The Transportation Security Administration last week issued a draft statement of work as part of a potential competitive effort to manage a public-private entity to share information about threats to the nation’s public transportation system, particularly as cyber incidents continue to increase.
The draft work statement was issued by the agency’s Surface Policy Division as part of a Request for Information seeking industry feedback related to the Public Transportation Information Sharing and Analysis Center (PT-ISAC). The work statement describes the requirements and work scope for a contractor to manage the project.

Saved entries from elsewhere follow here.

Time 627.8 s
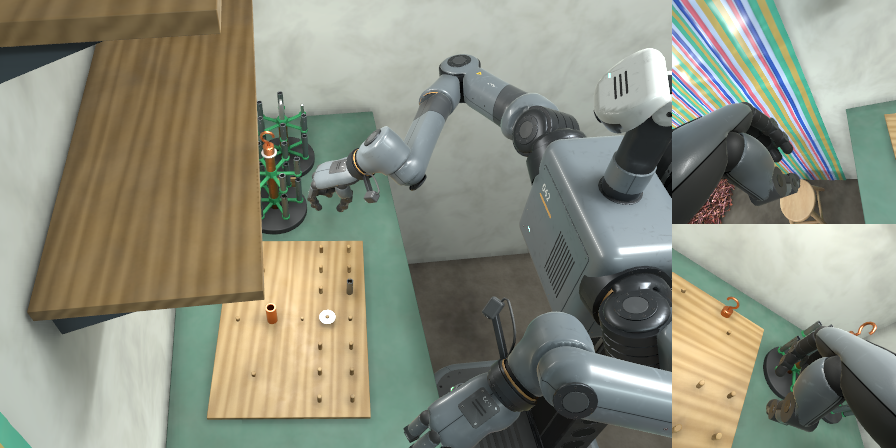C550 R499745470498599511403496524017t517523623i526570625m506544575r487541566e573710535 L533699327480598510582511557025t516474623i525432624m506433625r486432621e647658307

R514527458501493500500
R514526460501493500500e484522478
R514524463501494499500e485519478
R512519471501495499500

ISACs were created through a presidential directive in 1998 for government and industry to form public-private partnerships to mitigate vulnerabilities to specific U.S. critical infrastructures. The PT-ISAC is currently operated by Infrastructure Technologies Corporation, a small veteran-owned business, and sponsored by the American Public Transportation Association.
The ISACs enable the creation of information sharing networks between various members including private stakeholders, government and other partners. As cyber threats have increased in the past nearly two decades, the ISACs have become a key hub for critical infrastructure to pass information on threats and remedies to thwart attackers and hackers.
“It is also important to note that Cybersecurity incidents affecting surface transportation are a growing threat,” the draft statement of work says. “Malicious cyber actors continue to target U.S. critical infrastructure, to include freight, passenger, and rail transit systems, with multiple cyberattack and cyber espionage campaigns. Recent ransomware attacks against the transportation sector underscore this threat.”
The PT-ISAC will serve the public transportation and over-the-road-bus communities.